In the first two months, the industrial economy of Liaoning Province has been running smoothly
Key monitored enterprises achieved a year-on-year increase of 11.4% in output value
Reporter Sun David reported that on March 18, the reporter learned from the Provincial Department of Industry and Information Technology that in the first two months of this year, the province’s industrial economy continued to run smoothly, and the added value of the industrial sector increased by 0.7% year-on-year, reversing the decline since the fourth quarter of last year. trend.
In terms of scale, major regions and key industries in the province have remained basically stable. From a geographical perspective, seven cities including Shenyang, Dalian, Anshan, Dandong, Jinzhou, Fuxin and Tieling achieved positive growth. Among them, the growth rates of Shenyang, Dalian, Anshan and Jinzhou were higher than the provincial average. From the perspective of industry, among the 40 major industries, 21 industries maintained growth, with a growth rate of 52.5%. The added value of high-tech manufacturing increased by 5.8% year-on-year, 5.1 percentage points higher than that of the whole province. The output of new products such as new energy vehicles, industrial robots, urban rail vehicles, and smartphones continued to grow.

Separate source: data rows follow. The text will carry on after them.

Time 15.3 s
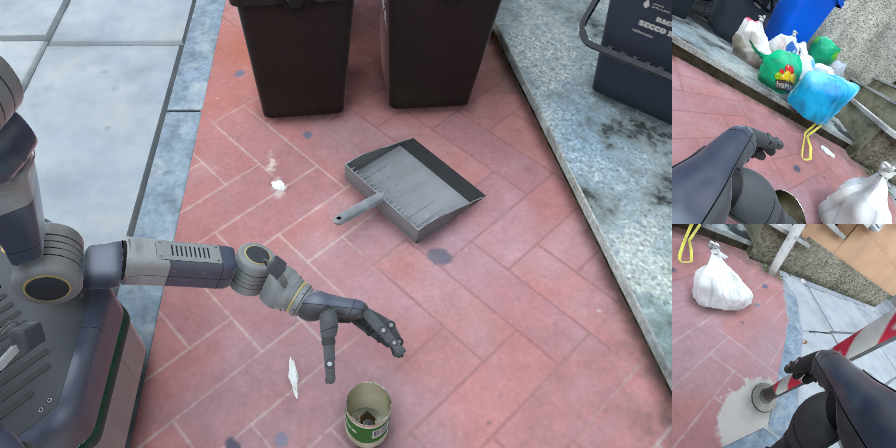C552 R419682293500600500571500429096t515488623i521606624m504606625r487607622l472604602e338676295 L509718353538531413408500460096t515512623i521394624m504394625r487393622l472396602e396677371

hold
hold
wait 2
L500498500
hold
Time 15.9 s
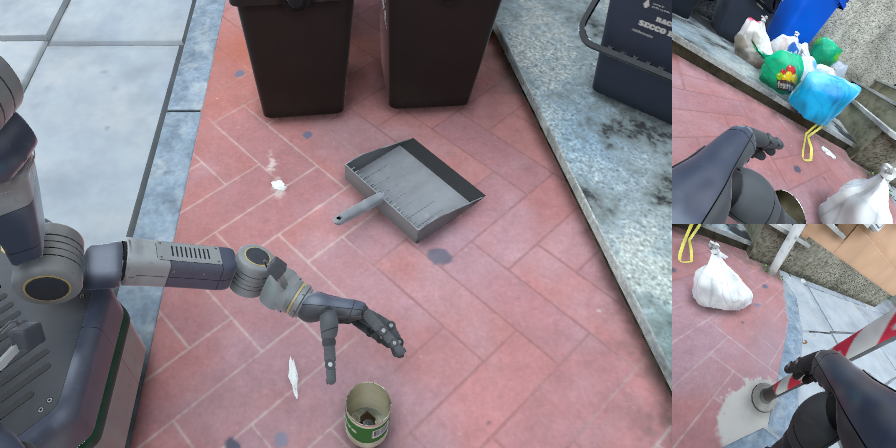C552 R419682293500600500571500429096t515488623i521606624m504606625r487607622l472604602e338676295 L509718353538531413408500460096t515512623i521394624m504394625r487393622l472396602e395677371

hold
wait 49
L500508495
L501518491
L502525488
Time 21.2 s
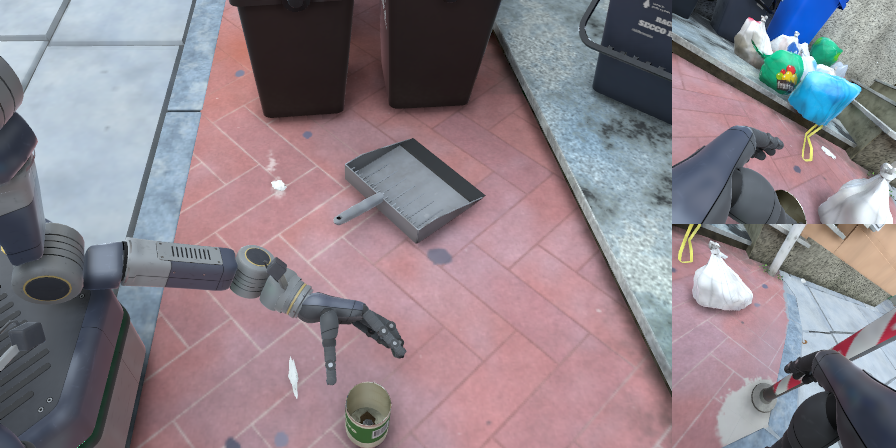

The production of key enterprises is stable, and the supporting role is significant. The cumulative output value of the 521 key monitored enterprises accounted for regarding 75% of the province’s total industrial output value above the designated size. The output value increased by 11.4% year-on-year, and the growth rate was 62.4%. The production situation was better than the provincial average. The overall production of BMW Brilliance was stable, and electricity consumption increased by 17.39%. The production of Hengli Group was stable. The output values of Hengli Refinery, Hengli Petrochemical and Hengli Chemical from January to February increased by 49.3%, 27% and 23.6% respectively year-on-year. The output value of Anshan Iron and Steel Co., Ltd. increased by 9.4% year-on-year; the output value of Anshan Iron and Steel Group Benxi Iron and Steel Group increased by 7.8% year-on-year.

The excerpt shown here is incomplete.